【Datawhale组队学习：Sora原理与技术实战】Attention

Attention

Attention = 注意力，从两个不同的主体开始。
在这里插入图片描述
论文：https://arxiv.org/pdf/1703.03906.pdf
seq2seq代码仓：https://github.com/google/seq2seq

计算方法：
加性Attention，如（Bahdanau attention）：

$\boldsymbol{v}_a^{\top} \tanh \left(\boldsymbol{W}_{\mathbf{1}} \boldsymbol{h}_t+\boldsymbol{W}_{\mathbf{2}} \overline{\boldsymbol{h}}_s\right)$
乘性Attention，如（Luong attention）：

$\operatorname{score}\left(\boldsymbol{h}_{t}, \overline{\boldsymbol{h}}_{s}\right)=\left\{\begin{array}{ll} \boldsymbol{h}_{t}^{\top} \overline{\boldsymbol{h}}_{s} & \text { dot } \\ \boldsymbol{h}_{t}^{\top} \boldsymbol{W}_{a} \overline{\boldsymbol{h}}_{s} & \text { general } \\ \boldsymbol{v}_{a}^{\top} \tanh \left(\boldsymbol{W}_{a}\left[\boldsymbol{h}_{t} ; \overline{\boldsymbol{h}}_{s}\right]\right) & \text { concat } \end{array}\right.$
来源论文：https://arxiv.org/pdf/1508.04025.pdf

From Attention to SelfAttention

Self Attention

“Attention is All You Need” 这篇论文提出了Multi-Head Self-Attention，是一种：Scaled Dot-Product Attention。

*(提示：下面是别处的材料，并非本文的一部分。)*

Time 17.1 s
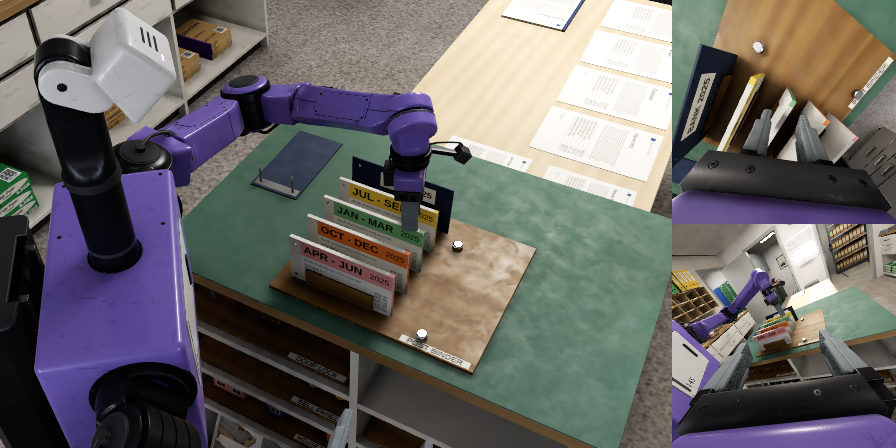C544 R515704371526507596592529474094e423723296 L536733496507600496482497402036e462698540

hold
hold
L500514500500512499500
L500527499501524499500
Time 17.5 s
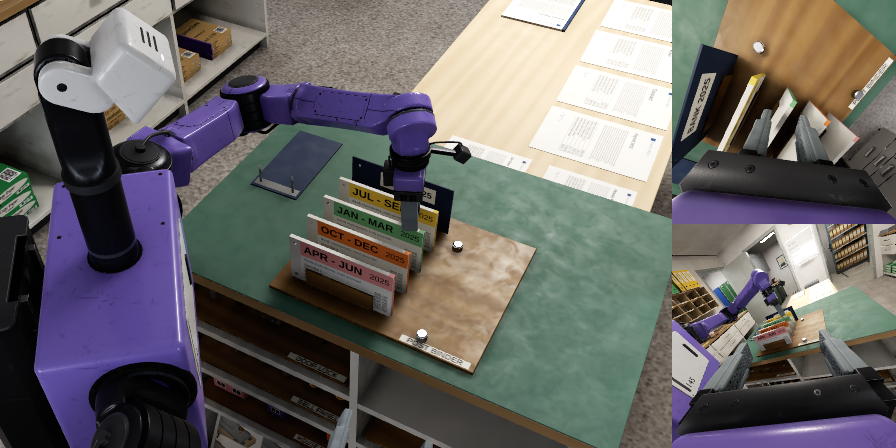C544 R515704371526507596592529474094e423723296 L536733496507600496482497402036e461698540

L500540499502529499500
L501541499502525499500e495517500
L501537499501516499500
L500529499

$\operatorname{Attention}(Q, K, V)=\operatorname{softmax}\left(\frac{Q K^T}{\sqrt{d_k}}\right) V$

来源论文：https://arxiv.org/pdf/1706.03762.pdf

Scaled

Scaled 的目的是调节内积，使其结果不至于太大（太大的话softmax后就非0即1了，不够“soft”了）。

来源论文: https://kexue.fm/archives/4765

Multi-Head

Multi-Head可以理解为多个注意力模块，期望不同注意力模块“注意”到不一样的地方，类似于CNN的Kernel。

Multi-head attention allows the model to jointly attend to information from different representation
subspaces at different positions.

$\begin{aligned} \operatorname{MultiHead}(Q, K, V) & =\operatorname{Concat}\left(\operatorname{head}_1, \ldots, \text { head }_{\mathrm{h}}\right) W^O \\ \text { where head }_{\mathrm{i}} & =\operatorname{Attention}\left(Q W_i^Q, K W_i^K, V W_i^V\right) \end{aligned}$
来源论文: https://arxiv.org/pdf/1706.03762.pdf